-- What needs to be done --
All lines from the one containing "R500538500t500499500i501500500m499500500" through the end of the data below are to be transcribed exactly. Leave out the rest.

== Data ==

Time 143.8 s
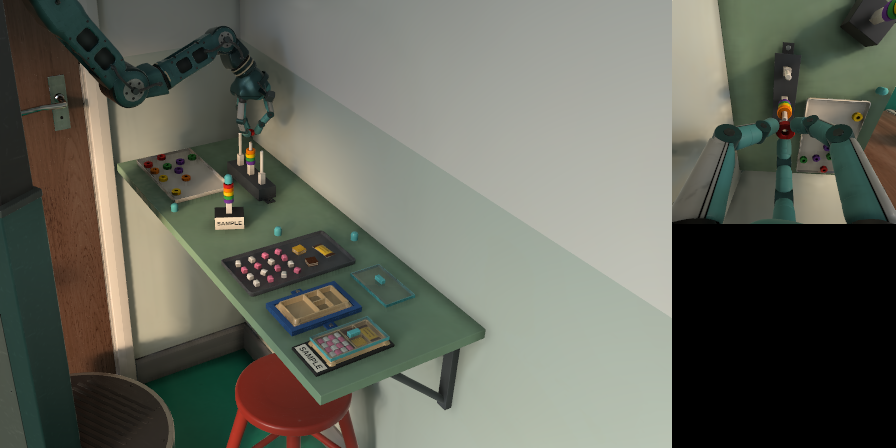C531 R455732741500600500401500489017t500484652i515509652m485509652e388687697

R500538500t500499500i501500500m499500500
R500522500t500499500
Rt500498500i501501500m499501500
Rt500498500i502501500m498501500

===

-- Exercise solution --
R500538500t500499500i501500500m499500500
R500522500t500499500
Rt500498500i501501500m499501500
Rt500498500i502501500m498501500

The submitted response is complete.